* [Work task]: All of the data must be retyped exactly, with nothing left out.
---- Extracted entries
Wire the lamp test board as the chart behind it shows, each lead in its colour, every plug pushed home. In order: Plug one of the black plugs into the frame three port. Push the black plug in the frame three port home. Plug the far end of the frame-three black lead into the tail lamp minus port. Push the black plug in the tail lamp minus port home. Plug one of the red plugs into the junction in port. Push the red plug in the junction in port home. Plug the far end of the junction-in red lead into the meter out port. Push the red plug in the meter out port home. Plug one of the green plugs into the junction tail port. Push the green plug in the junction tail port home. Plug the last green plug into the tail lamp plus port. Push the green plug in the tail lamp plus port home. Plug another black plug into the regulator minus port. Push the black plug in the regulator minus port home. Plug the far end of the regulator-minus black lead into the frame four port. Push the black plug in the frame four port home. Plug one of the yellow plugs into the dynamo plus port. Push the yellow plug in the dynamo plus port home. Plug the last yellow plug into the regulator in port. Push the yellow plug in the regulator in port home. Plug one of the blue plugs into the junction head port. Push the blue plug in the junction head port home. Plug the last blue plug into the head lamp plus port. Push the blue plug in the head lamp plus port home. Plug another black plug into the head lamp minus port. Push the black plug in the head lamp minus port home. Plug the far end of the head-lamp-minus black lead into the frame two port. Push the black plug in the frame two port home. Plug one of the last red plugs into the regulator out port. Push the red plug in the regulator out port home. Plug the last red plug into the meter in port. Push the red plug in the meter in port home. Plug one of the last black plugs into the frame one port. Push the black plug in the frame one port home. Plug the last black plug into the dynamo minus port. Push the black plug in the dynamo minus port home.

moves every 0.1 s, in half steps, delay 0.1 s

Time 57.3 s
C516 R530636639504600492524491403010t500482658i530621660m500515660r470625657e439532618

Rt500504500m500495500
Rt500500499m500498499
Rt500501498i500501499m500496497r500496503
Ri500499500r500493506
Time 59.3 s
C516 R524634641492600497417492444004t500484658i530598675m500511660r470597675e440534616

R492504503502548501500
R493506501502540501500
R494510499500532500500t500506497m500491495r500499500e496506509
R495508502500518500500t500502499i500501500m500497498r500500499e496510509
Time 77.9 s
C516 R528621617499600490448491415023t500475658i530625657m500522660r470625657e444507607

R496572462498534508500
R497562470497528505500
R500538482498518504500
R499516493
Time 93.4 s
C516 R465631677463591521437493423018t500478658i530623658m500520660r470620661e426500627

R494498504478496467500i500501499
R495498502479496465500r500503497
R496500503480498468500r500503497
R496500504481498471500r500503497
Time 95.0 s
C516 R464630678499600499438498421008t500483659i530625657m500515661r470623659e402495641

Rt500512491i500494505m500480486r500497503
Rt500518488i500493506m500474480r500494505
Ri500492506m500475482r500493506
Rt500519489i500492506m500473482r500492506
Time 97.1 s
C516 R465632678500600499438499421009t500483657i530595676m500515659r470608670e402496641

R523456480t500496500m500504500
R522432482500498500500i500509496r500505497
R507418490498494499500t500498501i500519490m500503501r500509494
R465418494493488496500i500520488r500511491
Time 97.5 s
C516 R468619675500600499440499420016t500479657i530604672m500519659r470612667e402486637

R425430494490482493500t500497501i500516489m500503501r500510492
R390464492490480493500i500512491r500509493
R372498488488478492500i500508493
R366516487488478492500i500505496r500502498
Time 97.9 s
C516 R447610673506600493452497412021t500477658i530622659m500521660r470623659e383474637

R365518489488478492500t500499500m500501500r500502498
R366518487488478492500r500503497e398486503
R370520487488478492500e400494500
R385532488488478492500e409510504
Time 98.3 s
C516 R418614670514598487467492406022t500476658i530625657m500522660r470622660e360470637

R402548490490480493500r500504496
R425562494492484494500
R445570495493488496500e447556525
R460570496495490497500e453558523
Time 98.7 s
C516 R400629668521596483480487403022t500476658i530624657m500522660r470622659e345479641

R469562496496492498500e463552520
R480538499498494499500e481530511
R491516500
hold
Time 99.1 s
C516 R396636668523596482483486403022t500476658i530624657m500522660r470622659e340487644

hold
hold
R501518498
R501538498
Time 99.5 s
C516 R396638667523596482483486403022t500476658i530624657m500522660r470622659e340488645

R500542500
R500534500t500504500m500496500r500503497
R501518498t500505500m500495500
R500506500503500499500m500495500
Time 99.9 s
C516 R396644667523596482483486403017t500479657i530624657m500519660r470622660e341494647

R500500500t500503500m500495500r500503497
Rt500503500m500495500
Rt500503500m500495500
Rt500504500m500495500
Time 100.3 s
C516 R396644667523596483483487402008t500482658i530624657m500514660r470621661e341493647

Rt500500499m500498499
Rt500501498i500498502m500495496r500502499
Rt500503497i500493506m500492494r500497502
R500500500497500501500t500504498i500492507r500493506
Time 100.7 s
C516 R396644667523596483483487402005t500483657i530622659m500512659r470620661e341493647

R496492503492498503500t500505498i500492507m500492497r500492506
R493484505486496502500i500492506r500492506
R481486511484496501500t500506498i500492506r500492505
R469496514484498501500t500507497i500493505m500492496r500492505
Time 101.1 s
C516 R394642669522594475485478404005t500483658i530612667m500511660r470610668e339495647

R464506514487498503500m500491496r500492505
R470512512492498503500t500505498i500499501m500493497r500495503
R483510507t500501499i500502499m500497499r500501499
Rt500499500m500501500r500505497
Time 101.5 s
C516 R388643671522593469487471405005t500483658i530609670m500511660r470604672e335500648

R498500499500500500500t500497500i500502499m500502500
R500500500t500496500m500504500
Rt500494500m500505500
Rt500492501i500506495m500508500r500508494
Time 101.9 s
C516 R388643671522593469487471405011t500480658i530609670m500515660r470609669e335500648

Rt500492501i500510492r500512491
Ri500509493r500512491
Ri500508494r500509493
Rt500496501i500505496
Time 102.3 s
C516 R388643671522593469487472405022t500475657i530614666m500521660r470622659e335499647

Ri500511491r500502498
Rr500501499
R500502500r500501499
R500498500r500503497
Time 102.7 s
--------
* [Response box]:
Wire the lamp test board as the chart behind it shows, each lead in its colour, every plug pushed home. In order: Plug one of the black plugs into the frame three port. Push the black plug in the frame three port home. Plug the far end of the frame-three black lead into the tail lamp minus port. Push the black plug in the tail lamp minus port home. Plug one of the red plugs into the junction in port. Push the red plug in the junction in port home. Plug the far end of the junction-in red lead into the meter out port. Push the red plug in the meter out port home. Plug one of the green plugs into the junction tail port. Push the green plug in the junction tail port home. Plug the last green plug into the tail lamp plus port. Push the green plug in the tail lamp plus port home. Plug another black plug into the regulator minus port. Push the black plug in the regulator minus port home. Plug the far end of the regulator-minus black lead into the frame four port. Push the black plug in the frame four port home. Plug one of the yellow plugs into the dynamo plus port. Push the yellow plug in the dynamo plus port home. Plug the last yellow plug into the regulator in port. Push the yellow plug in the regulator in port home. Plug one of the blue plugs into the junction head port. Push the blue plug in the junction head port home. Plug the last blue plug into the head lamp plus port. Push the blue plug in the head lamp plus port home. Plug another black plug into the head lamp minus port. Push the black plug in the head lamp minus port home. Plug the far end of the head-lamp-minus black lead into the frame two port. Push the black plug in the frame two port home. Plug one of the last red plugs into the regulator out port. Push the red plug in the regulator out port home. Plug the last red plug into the meter in port. Push the red plug in the meter in port home. Plug one of the last black plugs into the frame one port. Push the black plug in the frame one port home. Plug the last black plug into the dynamo minus port. Push the black plug in the dynamo minus port home.

moves every 0.1 s, in half steps, delay 0.1 s

Time 57.3 s
C516 R530636639504600492524491403010t500482658i530621660m500515660r470625657e439532618

Rt500504500m500495500
Rt500500499m500498499
Rt500501498i500501499m500496497r500496503
Ri500499500r500493506
Time 59.3 s
C516 R524634641492600497417492444004t500484658i530598675m500511660r470597675e440534616

R492504503502548501500
R493506501502540501500
R494510499500532500500t500506497m500491495r500499500e496506509
R495508502500518500500t500502499i500501500m500497498r500500499e496510509
Time 77.9 s
C516 R528621617499600490448491415023t500475658i530625657m500522660r470625657e444507607

R496572462498534508500
R497562470497528505500
R500538482498518504500
R499516493
Time 93.4 s
C516 R465631677463591521437493423018t500478658i530623658m500520660r470620661e426500627

R494498504478496467500i500501499
R495498502479496465500r500503497
R496500503480498468500r500503497
R496500504481498471500r500503497
Time 95.0 s
C516 R464630678499600499438498421008t500483659i530625657m500515661r470623659e402495641

Rt500512491i500494505m500480486r500497503
Rt500518488i500493506m500474480r500494505
Ri500492506m500475482r500493506
Rt500519489i500492506m500473482r500492506
Time 97.1 s
C516 R465632678500600499438499421009t500483657i530595676m500515659r470608670e402496641

R523456480t500496500m500504500
R522432482500498500500i500509496r500505497
R507418490498494499500t500498501i500519490m500503501r500509494
R465418494493488496500i500520488r500511491
Time 97.5 s
C516 R468619675500600499440499420016t500479657i530604672m500519659r470612667e402486637

R425430494490482493500t500497501i500516489m500503501r500510492
R390464492490480493500i500512491r500509493
R372498488488478492500i500508493
R366516487488478492500i500505496r500502498
Time 97.9 s
C516 R447610673506600493452497412021t500477658i530622659m500521660r470623659e383474637

R365518489488478492500t500499500m500501500r500502498
R366518487488478492500r500503497e398486503
R370520487488478492500e400494500
R385532488488478492500e409510504
Time 98.3 s
C516 R418614670514598487467492406022t500476658i530625657m500522660r470622660e360470637

R402548490490480493500r500504496
R425562494492484494500
R445570495493488496500e447556525
R460570496495490497500e453558523
Time 98.7 s
C516 R400629668521596483480487403022t500476658i530624657m500522660r470622659e345479641

R469562496496492498500e463552520
R480538499498494499500e481530511
R491516500
hold
Time 99.1 s
C516 R396636668523596482483486403022t500476658i530624657m500522660r470622659e340487644

hold
hold
R501518498
R501538498
Time 99.5 s
C516 R396638667523596482483486403022t500476658i530624657m500522660r470622659e340488645

R500542500
R500534500t500504500m500496500r500503497
R501518498t500505500m500495500
R500506500503500499500m500495500
Time 99.9 s
C516 R396644667523596482483486403017t500479657i530624657m500519660r470622660e341494647

R500500500t500503500m500495500r500503497
Rt500503500m500495500
Rt500503500m500495500
Rt500504500m500495500
Time 100.3 s
C516 R396644667523596483483487402008t500482658i530624657m500514660r470621661e341493647

Rt500500499m500498499
Rt500501498i500498502m500495496r500502499
Rt500503497i500493506m500492494r500497502
R500500500497500501500t500504498i500492507r500493506
Time 100.7 s
C516 R396644667523596483483487402005t500483657i530622659m500512659r470620661e341493647

R496492503492498503500t500505498i500492507m500492497r500492506
R493484505486496502500i500492506r500492506
R481486511484496501500t500506498i500492506r500492505
R469496514484498501500t500507497i500493505m500492496r500492505
Time 101.1 s
C516 R394642669522594475485478404005t500483658i530612667m500511660r470610668e339495647

R464506514487498503500m500491496r500492505
R470512512492498503500t500505498i500499501m500493497r500495503
R483510507t500501499i500502499m500497499r500501499
Rt500499500m500501500r500505497
Time 101.5 s
C516 R388643671522593469487471405005t500483658i530609670m500511660r470604672e335500648

R498500499500500500500t500497500i500502499m500502500
R500500500t500496500m500504500
Rt500494500m500505500
Rt500492501i500506495m500508500r500508494
Time 101.9 s
C516 R388643671522593469487471405011t500480658i530609670m500515660r470609669e335500648

Rt500492501i500510492r500512491
Ri500509493r500512491
Ri500508494r500509493
Rt500496501i500505496
Time 102.3 s
C516 R388643671522593469487472405022t500475657i530614666m500521660r470622659e335499647

Ri500511491r500502498
Rr500501499
R500502500r500501499
R500498500r500503497
Time 102.7 s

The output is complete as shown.